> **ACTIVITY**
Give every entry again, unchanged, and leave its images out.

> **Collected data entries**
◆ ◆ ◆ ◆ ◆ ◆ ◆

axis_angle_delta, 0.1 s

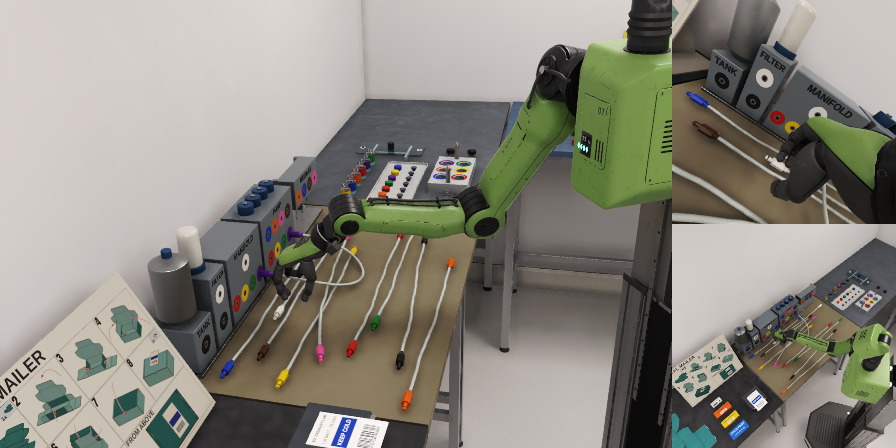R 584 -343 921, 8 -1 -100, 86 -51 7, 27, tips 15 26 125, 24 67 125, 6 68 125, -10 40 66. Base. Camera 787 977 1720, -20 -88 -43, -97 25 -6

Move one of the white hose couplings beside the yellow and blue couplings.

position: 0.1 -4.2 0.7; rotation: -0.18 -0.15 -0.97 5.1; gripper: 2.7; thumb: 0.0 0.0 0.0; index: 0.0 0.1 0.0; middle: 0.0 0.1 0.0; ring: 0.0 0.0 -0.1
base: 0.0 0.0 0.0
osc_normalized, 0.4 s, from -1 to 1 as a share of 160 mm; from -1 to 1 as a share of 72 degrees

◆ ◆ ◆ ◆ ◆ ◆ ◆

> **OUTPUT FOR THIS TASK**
axis_angle_delta, 0.1 s

R 584 -343 921, 8 -1 -100, 86 -51 7, 27, tips 15 26 125, 24 67 125, 6 68 125, -10 40 66. Base. Camera 787 977 1720, -20 -88 -43, -97 25 -6

Move one of the white hose couplings beside the yellow and blue couplings.

position: 0.1 -4.2 0.7; rotation: -0.18 -0.15 -0.97 5.1; gripper: 2.7; thumb: 0.0 0.0 0.0; index: 0.0 0.1 0.0; middle: 0.0 0.1 0.0; ring: 0.0 0.0 -0.1
base: 0.0 0.0 0.0
osc_normalized, 0.4 s, from -1 to 1 as a share of 160 mm; from -1 to 1 as a share of 72 degrees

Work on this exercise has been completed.